In a breakthrough study, an international team of scientists, including Professor Nikolai Brilliantov from the University of Leicester, has solved an age-old scientific riddle by discovering that planetary rings, such as those orbiting Saturn, have a universally similar particle distribution.

The study, which is published in the academic journal Proceedings of the National Academy of Sciences (PNAS), also suggests that Saturn's rings are essentially in a steady state that does not depend on their history.

Professor Brilliantov from the University of Leicester's Department of Mathematics explained: "Saturn's rings are relatively well studied and it is known that they consist of ice particles ranging in size from centimetres to about ten metres. With a high probability these particles are remains of some catastrophic event in a far past, and it is not surprising that there exists debris of all sizes, varying from very small to very large ones.

"What is surprising is that the relative abundance of particles of different sizes follows, with a high accuracy, a beautiful mathematical law 'of inverse cubes'. That is, the abundance of 2 metre-size particles is 8 times smaller than the abundance of 1 metre-size particles, the abundance of 3 metre-size particles is 27 times smaller and so on. This holds true up to the size of about 10 metres, then follows an abrupt drop in the abundance of particles. The reason for this drastic drop, as well as the nature of the amazing inverse cubes law, has remained a riddle until now.

"We have finally resolved the riddle of particle size distribution. In particular, our study shows that the observed distribution is not peculiar for Saturn's rings, but has a universal character. In other words, it is generic for all planetary rings which have particles to have a similar nature."

Most of the planets in the Solar System have smaller bodies, or satellites, that orbit a planet. Some of them, such as Saturn, Jupiter, Uranus and Neptune, additionally possess planetary rings - a collection of still smaller bodies of different sizes that also orbit a planet. It is likely that planetary rings also exist beyond the Solar System.

This is an artist concept of a close-up view of Saturn's ring particles. The planet Saturn is seen in the background (yellow and brown). The particles (blue) are composed mostly of ice, but are not uniform. They clump together to form elongated, curved aggregates, continually forming and dispersing. The space between the clumps is mostly empty. The largest individual particles shown are a few meters (yards) across.
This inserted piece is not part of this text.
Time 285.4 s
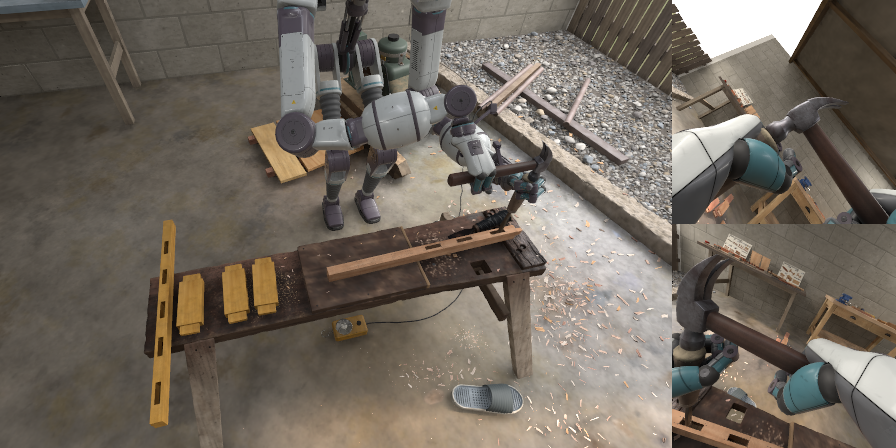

Credit: NASA

Large asteroids, such as Chariklo and Chiron, only a few hundred kilometres in diameter, are also surrounded by rings.

Professor Brilliantov added: "The rather general mathematical model elaborated in the study with the focus on Saturn's rings may be successfully applied to other systems, where merge, colliding with slow velocities and break into small pieces colliding with large impact speeds.

"Such systems exist in nature and industry and will exhibit a beautiful law of inverse cubes and drop in large particle abundance in their particle size distribution."

Explore further: Which planets have rings?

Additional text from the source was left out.